We conducted a single-center prospective analysis of 207 patients underwent CCA. A radial artery ultrasound performed pre and post CCA to measure RAD, CSA, and perimeter.
The average RAD, CSA and perimeter were (2.7 ± 0.55 mm), (6.3 ± 1.9 mm2), (9.2 ± 1.7 mm) respectively. The same measurements were significantly larger in men than in women (2.8 ± 0.5 vs. 2.3 ± 0.4 mm [P < 0.0001], 6.7 ± 1.8 vs. 4.9 ± 1.4 mm [P < 0.0001], and 9.6 ± 1.5 vs. 9 ± 1.7 mm [P = 0.001], respectively).

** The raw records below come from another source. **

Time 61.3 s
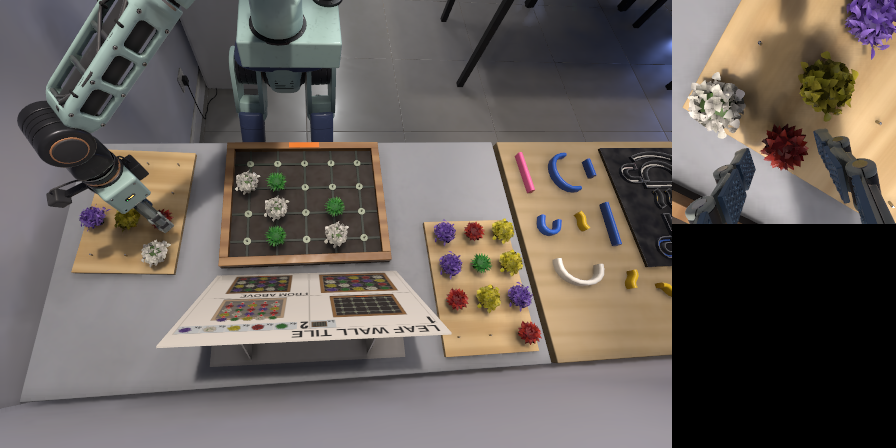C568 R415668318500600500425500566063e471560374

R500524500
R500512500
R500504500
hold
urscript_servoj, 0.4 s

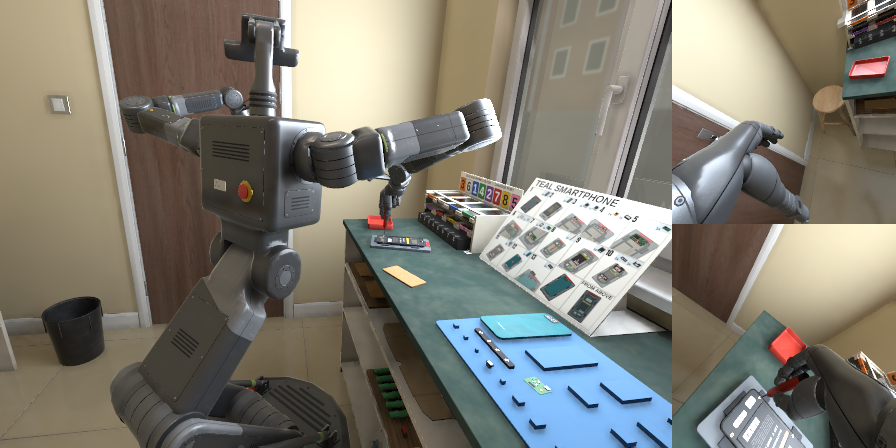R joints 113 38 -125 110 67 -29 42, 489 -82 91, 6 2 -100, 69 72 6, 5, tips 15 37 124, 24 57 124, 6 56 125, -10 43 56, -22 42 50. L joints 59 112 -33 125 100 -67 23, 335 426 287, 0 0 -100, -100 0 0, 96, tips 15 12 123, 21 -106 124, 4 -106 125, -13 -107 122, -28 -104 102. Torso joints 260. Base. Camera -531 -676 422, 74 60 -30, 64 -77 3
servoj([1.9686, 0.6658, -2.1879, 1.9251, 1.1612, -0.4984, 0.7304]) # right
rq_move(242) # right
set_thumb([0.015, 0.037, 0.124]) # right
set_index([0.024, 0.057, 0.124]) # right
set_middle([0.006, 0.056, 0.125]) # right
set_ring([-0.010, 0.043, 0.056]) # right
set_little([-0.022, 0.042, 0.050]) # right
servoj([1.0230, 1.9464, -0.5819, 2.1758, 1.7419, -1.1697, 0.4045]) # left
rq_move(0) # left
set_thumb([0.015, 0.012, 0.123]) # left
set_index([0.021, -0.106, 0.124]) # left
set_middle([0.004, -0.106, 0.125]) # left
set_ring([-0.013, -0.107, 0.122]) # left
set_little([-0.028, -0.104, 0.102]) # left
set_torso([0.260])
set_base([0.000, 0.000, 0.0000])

Fourteen patients (6.8%) had VACs. The RAD, CSA and perimeter were significantly smaller in procedures with VACs than in procedure with no complications (2.1 ± 0.5 vs. 2.7 ± 0.5 [P = 0.014], 4.6 ± 1.4 vs. 9.4 ± 1.6 [P = 0.014], and 7.2 ± 1.8 vs. 9.4 ± 1.6 [P = 0.022], respectively). Univariate logistic regression showed that radial ultrasonic parameters can independently predict VACs as follows: RAD (Odds ratio (OR) = 1.4. 95% CI 1.08–1.68, p = 007) for RAD, (OR = 2. 26. 95% CI 1.11–4.58, p = 0. 24) For CSA and (OR = 2.86. 95% CI 1.3–6, p = 0. 006) for perimeter.
ultrasonic study of the radial artery before CCA can provide important information regarding the vascular access. We found that a smaller radial diameter, CSA and perimeter are associated with higher rates of VACs.